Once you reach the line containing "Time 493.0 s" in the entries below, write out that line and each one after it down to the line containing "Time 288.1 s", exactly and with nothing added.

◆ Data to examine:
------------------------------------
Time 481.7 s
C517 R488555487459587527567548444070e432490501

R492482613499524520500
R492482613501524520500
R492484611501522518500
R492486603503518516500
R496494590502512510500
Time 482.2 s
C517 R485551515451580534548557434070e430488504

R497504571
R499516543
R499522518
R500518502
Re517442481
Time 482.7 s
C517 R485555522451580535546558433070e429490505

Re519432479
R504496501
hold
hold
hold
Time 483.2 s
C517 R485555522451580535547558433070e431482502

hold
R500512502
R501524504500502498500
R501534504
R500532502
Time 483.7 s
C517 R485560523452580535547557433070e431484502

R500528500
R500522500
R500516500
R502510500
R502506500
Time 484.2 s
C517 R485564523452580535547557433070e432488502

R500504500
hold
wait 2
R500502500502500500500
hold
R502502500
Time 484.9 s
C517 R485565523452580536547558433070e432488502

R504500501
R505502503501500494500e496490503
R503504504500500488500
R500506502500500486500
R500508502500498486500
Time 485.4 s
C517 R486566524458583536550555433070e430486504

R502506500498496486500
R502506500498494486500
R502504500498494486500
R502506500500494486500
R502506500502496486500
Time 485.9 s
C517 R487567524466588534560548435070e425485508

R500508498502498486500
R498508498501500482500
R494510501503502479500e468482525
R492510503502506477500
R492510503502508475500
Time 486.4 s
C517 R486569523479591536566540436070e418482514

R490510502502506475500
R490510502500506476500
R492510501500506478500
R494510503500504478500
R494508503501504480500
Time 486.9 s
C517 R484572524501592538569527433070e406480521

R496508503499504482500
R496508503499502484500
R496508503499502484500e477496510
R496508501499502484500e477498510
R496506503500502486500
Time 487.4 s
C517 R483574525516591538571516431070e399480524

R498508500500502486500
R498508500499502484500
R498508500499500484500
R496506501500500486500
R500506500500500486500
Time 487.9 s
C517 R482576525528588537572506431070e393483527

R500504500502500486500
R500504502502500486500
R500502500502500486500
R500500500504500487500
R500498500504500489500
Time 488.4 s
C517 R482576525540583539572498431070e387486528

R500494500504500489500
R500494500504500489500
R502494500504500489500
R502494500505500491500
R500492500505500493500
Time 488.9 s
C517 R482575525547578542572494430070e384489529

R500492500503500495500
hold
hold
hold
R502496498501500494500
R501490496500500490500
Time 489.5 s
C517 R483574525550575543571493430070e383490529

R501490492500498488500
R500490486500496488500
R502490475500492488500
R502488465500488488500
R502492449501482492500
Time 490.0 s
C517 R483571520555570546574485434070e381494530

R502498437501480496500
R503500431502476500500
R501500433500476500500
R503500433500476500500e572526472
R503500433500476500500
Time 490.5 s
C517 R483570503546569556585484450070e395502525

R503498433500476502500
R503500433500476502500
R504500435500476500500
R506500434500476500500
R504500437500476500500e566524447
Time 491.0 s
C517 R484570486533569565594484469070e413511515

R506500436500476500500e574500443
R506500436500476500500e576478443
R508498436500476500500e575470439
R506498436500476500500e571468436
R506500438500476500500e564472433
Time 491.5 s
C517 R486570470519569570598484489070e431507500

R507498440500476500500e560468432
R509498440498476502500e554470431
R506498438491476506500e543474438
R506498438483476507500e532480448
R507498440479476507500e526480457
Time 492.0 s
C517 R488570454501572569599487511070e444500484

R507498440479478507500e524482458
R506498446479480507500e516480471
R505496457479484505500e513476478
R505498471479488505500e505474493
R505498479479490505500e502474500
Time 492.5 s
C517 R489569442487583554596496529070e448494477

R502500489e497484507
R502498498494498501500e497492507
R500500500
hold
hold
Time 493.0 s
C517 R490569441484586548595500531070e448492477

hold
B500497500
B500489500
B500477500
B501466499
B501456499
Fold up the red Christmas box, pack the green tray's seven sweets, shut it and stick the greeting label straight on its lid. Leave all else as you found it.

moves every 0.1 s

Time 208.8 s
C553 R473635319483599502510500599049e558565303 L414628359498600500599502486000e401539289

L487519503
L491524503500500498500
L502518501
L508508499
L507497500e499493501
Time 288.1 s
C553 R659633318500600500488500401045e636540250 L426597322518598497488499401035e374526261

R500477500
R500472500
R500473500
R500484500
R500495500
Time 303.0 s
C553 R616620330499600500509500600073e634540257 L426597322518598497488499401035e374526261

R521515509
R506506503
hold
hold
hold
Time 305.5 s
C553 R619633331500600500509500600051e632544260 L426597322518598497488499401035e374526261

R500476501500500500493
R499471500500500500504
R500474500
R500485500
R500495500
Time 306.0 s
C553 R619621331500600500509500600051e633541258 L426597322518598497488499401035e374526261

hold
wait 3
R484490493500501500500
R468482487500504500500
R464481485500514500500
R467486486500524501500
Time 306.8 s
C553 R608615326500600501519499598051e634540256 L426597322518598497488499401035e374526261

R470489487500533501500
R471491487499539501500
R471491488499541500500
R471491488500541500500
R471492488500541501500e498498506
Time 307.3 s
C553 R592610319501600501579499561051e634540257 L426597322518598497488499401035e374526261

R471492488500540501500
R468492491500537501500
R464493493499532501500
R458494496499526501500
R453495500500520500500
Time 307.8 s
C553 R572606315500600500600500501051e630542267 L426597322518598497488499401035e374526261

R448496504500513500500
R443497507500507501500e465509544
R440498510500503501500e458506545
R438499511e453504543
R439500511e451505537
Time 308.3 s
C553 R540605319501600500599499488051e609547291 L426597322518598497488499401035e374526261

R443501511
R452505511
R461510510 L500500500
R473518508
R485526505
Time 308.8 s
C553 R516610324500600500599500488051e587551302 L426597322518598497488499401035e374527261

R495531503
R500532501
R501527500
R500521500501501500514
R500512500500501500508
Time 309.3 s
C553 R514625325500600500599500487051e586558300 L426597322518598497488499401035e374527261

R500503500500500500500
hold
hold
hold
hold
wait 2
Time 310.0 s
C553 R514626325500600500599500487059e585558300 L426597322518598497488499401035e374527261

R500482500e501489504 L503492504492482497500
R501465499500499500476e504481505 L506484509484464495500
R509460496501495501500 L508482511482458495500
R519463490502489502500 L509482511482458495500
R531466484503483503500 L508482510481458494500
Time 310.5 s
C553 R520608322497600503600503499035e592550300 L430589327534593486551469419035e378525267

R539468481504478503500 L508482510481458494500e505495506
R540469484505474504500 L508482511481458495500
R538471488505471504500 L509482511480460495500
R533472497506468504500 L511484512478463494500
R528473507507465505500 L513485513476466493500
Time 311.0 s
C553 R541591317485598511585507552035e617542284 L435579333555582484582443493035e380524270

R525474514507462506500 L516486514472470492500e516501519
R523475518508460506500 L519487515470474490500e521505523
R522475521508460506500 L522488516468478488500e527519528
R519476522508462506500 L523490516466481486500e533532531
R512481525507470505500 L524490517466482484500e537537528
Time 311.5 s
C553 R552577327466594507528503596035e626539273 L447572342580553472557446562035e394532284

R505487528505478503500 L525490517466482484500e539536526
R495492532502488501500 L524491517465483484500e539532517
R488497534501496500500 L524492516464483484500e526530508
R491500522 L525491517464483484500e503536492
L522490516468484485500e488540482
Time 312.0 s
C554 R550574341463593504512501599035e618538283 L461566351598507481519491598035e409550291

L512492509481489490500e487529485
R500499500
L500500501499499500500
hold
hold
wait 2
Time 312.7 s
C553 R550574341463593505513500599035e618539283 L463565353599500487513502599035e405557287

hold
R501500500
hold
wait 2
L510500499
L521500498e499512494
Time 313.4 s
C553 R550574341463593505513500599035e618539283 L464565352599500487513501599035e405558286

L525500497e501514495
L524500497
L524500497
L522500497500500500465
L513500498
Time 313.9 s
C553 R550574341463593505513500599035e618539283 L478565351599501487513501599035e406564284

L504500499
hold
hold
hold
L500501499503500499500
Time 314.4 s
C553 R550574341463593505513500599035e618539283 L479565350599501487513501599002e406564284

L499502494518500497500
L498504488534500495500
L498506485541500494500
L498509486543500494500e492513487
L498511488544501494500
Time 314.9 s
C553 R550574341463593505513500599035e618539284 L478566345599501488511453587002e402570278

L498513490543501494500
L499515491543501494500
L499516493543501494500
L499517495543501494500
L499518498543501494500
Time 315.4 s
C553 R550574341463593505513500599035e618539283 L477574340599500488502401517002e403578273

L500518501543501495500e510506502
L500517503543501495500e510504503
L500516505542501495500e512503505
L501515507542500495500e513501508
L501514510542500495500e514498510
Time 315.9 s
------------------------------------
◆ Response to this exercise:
Time 493.0 s
C517 R490569441484586548595500531070e448492477

hold
B500497500
B500489500
B500477500
B501466499
B501456499
Fold up the red Christmas box, pack the green tray's seven sweets, shut it and stick the greeting label straight on its lid. Leave all else as you found it.

moves every 0.1 s

Time 208.8 s
C553 R473635319483599502510500599049e558565303 L414628359498600500599502486000e401539289

L487519503
L491524503500500498500
L502518501
L508508499
L507497500e499493501
Time 288.1 s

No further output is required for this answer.